3. Ocean OSSE system design
To address the need for a rigorous ocean OSSE system, a comprehensive methodology has been developed, following the established procedure of atmospheric OSSEs. A state-of-the art community model is used and the methodology is demonstrated in a dynamically complex open sea environment (within the Gulf of Mexico), over an 8-yr period (2004–10). In the following, and unless specified otherwise, “OSSE” implies ocean OSSE.
a. Configuration of the NR and forecast models
The fraternal twin OSSE system uses two different realizations of the same ocean model type configured to produce substantially different physics and truncation errors. The Hybrid Coordinate Ocean Model (HYCOM) is a primitive equation ocean model with Lagrangian vertical coordinates that quasi-optimally resolve vertical structure throughout the ocean. The standard vertical coordinate configuration is isopycnic in the stratified ocean interior, but it dynamically transitions to level coordinates near the surface to provide resolution in the surface mixed layer. In the coastal ocean, the vertical coordinate system dynamically transitions to user-specified level or terrain-following (σ) coordinates. At the end of each baroclinic time step, a vertical grid generator attempts to restore isopycnic target densities in each layer by moving layer interfaces vertically and then remapping model layer variables.

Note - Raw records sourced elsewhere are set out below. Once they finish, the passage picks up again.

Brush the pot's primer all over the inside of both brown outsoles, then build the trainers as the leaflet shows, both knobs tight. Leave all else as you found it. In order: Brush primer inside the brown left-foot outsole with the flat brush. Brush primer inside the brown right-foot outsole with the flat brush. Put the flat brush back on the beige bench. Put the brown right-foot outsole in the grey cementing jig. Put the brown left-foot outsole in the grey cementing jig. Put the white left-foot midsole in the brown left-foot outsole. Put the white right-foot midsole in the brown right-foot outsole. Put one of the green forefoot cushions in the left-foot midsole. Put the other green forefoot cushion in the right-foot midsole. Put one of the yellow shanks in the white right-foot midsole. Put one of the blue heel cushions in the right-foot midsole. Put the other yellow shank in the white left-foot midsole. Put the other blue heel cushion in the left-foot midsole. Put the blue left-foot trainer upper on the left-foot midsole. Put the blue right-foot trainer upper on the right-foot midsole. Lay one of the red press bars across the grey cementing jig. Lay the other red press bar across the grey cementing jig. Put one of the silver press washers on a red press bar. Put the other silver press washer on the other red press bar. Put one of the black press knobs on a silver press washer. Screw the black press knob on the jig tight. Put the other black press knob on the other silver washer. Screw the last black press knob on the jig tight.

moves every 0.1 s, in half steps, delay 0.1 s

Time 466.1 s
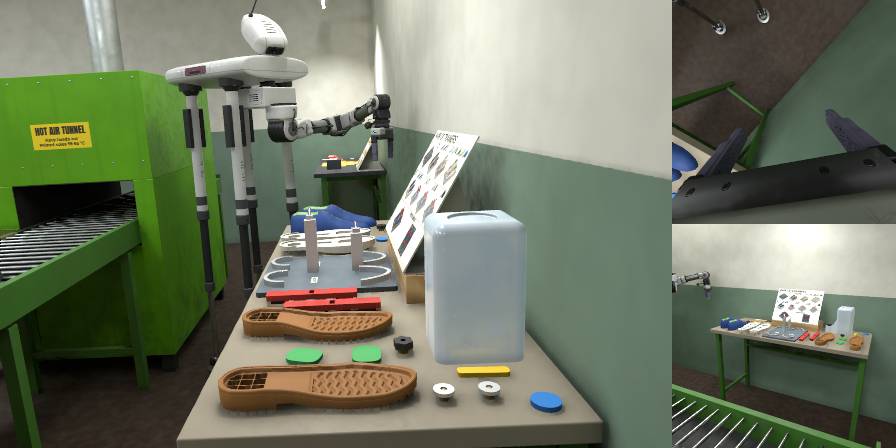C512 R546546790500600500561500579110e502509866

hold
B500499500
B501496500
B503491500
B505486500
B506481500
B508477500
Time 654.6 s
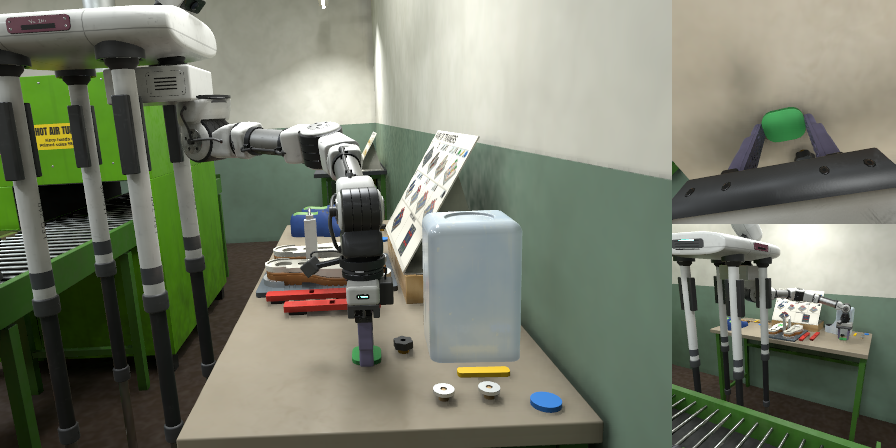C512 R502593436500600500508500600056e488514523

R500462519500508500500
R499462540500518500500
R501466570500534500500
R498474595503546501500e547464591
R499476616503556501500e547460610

This restoration is not possible near the surface, where specified minimum layer thicknesses are maintained. Model equations are presented in Bleck (2002), while subsequent evolution and evaluation of the model is summarized in Chassignet et al. (2003) and Halliwell (2004). HYCOM allows flexible choices of vertical coordinate type (Halliwell et al. 2009) and also contains multiple choices of numerical algorithms and subgrid-scale parameterizations, all suitable for introducing different physics and truncation errors.
The two configurations chosen for the fraternal twin OSSE system employ the standard hybrid vertical coordinate system and an alternate fixed σ–z vertical coordinate system (Table 1). In the alternate configuration, σ coordinates are restricted to the inner continental shelf regions to limit regions where large pressure gradient errors may occur (Halliwell et al. 2009). The standard configuration uses the K-profile parameterization (KPP) vertical mixing scheme (Large et al. 1994), while the alternate configuration uses the Mellor–Yamada level 2.5 turbulence closure (Mellor and Yamada 1982). Horizontal mixing and diffusion coefficients are varied between the two configurations (Table 1). The vertical remapping algorithm in the hybrid grid generator is also varied, with the standard configuration using the weighted essentially nonoscillatory (WENO) algorithm and the alternate configuration using the piecewise polynomial mapper (PPM) algorithm. Vertical remapping is also necessary for the fixed σ–z configuration because the model Lagrangian vertical coordinates rely on the hybrid grid generator to restore fixed-layer thicknesses. Taken together, these choices introduce substantially different physics and truncation errors between the two model configurations. Errors in surface forcing and boundary conditions are not explicitly introduced, although small boundary condition errors may result by interpolation from the original 0.08° (the resolution of the forecast model used in the DAS) to the 0.04° resolution of the NR. It is demonstrated later that failure to explicitly introduce these errors did not compromise the validation of the OSSE system.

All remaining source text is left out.